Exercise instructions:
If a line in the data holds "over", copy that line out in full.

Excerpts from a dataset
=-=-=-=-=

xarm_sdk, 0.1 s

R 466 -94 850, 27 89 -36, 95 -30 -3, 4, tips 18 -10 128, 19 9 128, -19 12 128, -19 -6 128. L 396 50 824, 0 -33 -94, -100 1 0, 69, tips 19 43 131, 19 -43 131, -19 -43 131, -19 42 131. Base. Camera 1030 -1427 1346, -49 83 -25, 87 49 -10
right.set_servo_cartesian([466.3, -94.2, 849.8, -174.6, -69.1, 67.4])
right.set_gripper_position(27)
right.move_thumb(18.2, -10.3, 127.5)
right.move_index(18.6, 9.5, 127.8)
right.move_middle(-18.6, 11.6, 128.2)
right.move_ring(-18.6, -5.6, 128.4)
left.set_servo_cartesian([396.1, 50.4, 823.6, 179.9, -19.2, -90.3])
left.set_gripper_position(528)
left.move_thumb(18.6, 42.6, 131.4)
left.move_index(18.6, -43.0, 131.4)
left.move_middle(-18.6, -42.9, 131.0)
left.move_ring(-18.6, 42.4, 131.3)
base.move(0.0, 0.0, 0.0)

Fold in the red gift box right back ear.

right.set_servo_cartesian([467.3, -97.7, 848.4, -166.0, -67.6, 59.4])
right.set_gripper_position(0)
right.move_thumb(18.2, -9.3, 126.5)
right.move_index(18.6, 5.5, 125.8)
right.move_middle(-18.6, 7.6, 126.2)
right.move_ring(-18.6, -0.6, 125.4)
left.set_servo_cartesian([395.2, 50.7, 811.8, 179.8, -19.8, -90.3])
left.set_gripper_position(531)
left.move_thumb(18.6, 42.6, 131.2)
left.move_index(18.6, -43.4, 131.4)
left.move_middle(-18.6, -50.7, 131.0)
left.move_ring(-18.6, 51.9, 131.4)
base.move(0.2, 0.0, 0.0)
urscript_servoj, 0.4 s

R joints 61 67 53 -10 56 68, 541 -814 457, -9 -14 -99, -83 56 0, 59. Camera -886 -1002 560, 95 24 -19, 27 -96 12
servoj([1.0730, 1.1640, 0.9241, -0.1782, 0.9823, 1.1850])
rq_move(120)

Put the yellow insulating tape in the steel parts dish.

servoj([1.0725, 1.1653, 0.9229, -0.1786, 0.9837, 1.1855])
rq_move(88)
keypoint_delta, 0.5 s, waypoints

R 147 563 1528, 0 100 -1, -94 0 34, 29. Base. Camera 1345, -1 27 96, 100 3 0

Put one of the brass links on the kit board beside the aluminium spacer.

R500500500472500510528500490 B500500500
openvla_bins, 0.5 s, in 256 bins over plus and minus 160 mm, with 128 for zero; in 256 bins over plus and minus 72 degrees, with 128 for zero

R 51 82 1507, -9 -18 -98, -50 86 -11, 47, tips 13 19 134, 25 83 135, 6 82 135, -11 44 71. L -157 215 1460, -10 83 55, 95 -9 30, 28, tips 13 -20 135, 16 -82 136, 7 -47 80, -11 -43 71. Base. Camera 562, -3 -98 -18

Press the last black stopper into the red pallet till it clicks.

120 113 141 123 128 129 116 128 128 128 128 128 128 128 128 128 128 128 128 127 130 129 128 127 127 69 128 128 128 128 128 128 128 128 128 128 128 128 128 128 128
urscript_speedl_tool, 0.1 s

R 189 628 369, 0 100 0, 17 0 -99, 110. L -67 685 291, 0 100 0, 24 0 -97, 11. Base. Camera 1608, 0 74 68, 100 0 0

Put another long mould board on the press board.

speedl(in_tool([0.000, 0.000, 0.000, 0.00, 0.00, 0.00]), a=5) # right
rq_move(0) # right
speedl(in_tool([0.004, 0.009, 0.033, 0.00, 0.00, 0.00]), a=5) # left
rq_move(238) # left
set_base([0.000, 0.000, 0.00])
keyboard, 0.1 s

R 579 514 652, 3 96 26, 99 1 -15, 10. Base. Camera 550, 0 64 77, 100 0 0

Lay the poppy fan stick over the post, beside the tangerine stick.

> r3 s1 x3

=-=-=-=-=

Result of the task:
openvla_bins, 0.5 s, in 256 bins over plus and minus 160 mm, with 128 for zero; in 256 bins over plus and minus 72 degrees, with 128 for zero
Lay the poppy fan stick over the post, beside the tangerine stick.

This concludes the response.